Kaiju Preservation Society(39)



I tried to get up, but couldn’t see to look where to run. The creatures were swarming around me now, making it hard to find a place to put my hand to prop myself up. I began to hyperventilate. I was definitely going to be dying now.

Someone reached down and yanked me up off the jungle floor, and started grabbing the creatures off of me and hurling them away. It was Tagaq, obviously.

“Hold still,” she said, snatching the creatures and hurling them away as if they were nothing. Most of the creatures ran off at this point; a few tried a second attack, launching at me. Tagaq kicked away most of them and caught one mid-leap, punching it in the air, which I would have thought very cool, were I not presently wetting myself, and had she not been the one who had put me out there to be attacked in the first place.

In a few minutes, we were all alone, standing on the jungle floor.

“You are fine,” Tagaq said to me.

I screamed at her.

“You are fine,” she repeated. She poked my suit. “Quilted carbon fiber. They would have poked at it for years and never gotten through it.”

“You could have told me that!”

“I could have,” she agreed. “But I needed you to feel this in your heart. What you’re feeling now.”

I was about to yell at her again, but stopped. “Okay, one, fuck you,” I said. “This is a super-shitty way to do this.” Tagaq said nothing to this, waiting. “Two, fuck you, you’re right, I get it now.”

“Good,” Tagaq said. “Because here is another thing.
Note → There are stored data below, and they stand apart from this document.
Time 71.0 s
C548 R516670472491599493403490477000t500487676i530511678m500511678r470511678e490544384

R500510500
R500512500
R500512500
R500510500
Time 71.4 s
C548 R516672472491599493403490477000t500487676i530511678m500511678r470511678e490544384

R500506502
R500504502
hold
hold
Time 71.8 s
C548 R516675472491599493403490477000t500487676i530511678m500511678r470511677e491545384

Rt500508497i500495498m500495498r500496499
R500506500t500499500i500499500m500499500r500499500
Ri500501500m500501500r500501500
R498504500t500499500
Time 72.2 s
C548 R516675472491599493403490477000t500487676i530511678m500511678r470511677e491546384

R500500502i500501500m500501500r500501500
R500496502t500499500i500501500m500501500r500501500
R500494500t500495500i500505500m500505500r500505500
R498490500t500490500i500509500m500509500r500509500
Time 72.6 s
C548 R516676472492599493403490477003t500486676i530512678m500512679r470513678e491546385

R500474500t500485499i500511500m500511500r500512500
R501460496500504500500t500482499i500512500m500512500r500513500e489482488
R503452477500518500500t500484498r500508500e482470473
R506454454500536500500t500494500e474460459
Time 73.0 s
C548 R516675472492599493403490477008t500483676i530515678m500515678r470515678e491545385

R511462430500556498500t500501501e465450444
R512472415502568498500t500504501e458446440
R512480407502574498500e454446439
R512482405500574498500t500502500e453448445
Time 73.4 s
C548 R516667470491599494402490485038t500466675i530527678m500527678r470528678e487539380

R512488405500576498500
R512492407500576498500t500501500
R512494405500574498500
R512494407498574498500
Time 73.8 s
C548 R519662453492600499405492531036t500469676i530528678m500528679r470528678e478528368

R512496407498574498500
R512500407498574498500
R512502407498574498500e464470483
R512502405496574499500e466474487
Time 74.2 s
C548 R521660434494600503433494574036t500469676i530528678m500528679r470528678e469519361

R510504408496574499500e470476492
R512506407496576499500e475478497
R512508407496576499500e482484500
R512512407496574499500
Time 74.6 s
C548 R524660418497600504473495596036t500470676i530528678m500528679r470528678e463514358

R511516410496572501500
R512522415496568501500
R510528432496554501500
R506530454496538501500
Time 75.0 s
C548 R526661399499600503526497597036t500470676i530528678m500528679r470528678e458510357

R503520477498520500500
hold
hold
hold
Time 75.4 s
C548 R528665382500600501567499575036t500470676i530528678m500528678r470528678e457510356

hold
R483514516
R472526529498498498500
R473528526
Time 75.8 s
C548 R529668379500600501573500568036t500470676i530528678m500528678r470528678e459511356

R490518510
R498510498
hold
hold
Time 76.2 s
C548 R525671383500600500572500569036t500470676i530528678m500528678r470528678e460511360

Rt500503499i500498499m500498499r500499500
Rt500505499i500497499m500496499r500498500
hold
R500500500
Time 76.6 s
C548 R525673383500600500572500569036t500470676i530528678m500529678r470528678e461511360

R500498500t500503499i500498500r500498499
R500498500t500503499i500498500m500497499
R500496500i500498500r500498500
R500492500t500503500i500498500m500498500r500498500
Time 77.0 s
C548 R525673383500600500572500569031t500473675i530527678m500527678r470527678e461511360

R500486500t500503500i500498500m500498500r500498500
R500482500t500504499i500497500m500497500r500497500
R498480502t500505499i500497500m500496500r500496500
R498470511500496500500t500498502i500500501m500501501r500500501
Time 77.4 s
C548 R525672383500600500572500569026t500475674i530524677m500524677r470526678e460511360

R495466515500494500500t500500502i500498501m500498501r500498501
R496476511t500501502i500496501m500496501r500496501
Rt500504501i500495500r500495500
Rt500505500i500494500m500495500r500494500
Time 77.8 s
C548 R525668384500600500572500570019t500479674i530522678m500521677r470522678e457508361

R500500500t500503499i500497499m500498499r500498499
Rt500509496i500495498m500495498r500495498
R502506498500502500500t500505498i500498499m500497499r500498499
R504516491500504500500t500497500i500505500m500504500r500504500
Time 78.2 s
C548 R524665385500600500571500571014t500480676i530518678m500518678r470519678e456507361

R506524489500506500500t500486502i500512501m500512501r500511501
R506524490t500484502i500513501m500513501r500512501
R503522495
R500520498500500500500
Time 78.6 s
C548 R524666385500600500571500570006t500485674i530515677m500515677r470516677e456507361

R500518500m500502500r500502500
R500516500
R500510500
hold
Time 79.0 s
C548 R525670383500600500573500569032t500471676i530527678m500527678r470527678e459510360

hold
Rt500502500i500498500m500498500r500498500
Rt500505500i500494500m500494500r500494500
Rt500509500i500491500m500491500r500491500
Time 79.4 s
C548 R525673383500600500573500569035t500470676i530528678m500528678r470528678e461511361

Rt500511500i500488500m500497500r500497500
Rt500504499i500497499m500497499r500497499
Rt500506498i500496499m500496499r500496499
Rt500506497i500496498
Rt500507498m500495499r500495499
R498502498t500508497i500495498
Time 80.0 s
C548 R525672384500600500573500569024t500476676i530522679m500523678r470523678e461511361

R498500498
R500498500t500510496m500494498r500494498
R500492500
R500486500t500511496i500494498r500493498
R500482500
The tree crabs that attacked you just now are the least dangerous things you’re going to find here on the jungle floor. Much worse will be things that feed on the tree crabs, of which there are many. Much worse than them are the things that feed on them. And worst of all are the kaiju parasites.”

“Not the kaiju?”

Tagaq shook her head. “We are beneath their consideration. Their parasites, however, are very interested in us.”

I started to ask something and stopped. I looked at Tagaq and looked around. “Why aren’t we being attacked?”

Tagaq pulled something out of the pocket of her jumpsuit and showed it to me. “Ultrasonic,” she said. “The tree crabs hate it.”

“And the things that eat the tree crabs? And the things that eat them?”

“We have other things for them. I’ll show you.” Tagaq looked around. “I know you’ve been told to chaperone tourists. They always want to see the jungle up close. They want to feel they’ve seen the true world here. If we showed them the true world here, they would all be dead. And do you know why?”

“Because they don’t feel it in their hearts,” I said.

“And we don’t have the time to make them feel it.” Tagaq motioned to where we are. “So, we bring them here, to this spot, and we lie to them that this is the true face of this world. They should be glad we do it, and that we make them believe it.” She pointed to me. “But don’t you believe it. Ever. Because you’ll walk other places in this world. And it will take you before you can scream. Understand?”

“Yes,” I said, meaning it.

“How are you?”

“Honestly? I’m pretty sure I pissed myself.”

Tagaq nodded. “Let’s go back and get you out of this and changed, and we’ll start again.” We started walking back to the elevator.

“Did you do this?” I asked her as we walked. “The first time you were on the jungle floor.”

“I did.”

“How did you do?”

She looked at me. “I shit myself running.”

“That … makes me feel better.”

She grunted. “It’s the ones who don’t you have to worry about.”





CHAPTER

14




“Exciting day in maternal kaiju observation,” Aparna said to the group as she entered the cottage after her shift in the lab. She was the last of us to be done with her work for the day; we were waiting on her to go to dinner.

“So exciting you’re making us late for food?” I asked. I was on my second day of ground training with Riddu Tagaq, so I was very ready to eat.

“You tell me.” Aparna opened up her laptop, which had been in sleep mode; it woke up and displayed the last thing that had been on her screen, which was a picture of Bella from on high, care of the aerostat stationed above her. We all peered at the photo.

“Bella shit herself,” Niamh said, after a second.

“She did not,” Aparna replied, annoyed.

“Are you sure?” I asked. “Because Niamh is not wrong. That looks like shit to me.”

“Bird shit specifically,” Kahurangi said. “Like the most mighty seagull shit that has ever been taken.”

“‘The Mighty Seagull Shits’ is a good band name,” I observed.

“It is not,” Aparna said. “And it’s not shit. Bella just laid her eggs.”

“By shitting herself,” Niamh said. “Not how I would do it, but okay.”

Aparna made an exasperated noise. “It’s not shit, okay? It’s kaiju natal jelly. It’s a nutrient-dense medium for her fertilized eggs, and it’s fascinating.” She pointed to the spatter that was allegedly not the largest seagull dump ever taken. “That jelly contains everything the embryos developing in it need to survive their development inside their ovum. There’s a transfer of nutrients and waste. It’s almost placental. But that’s not all it does.”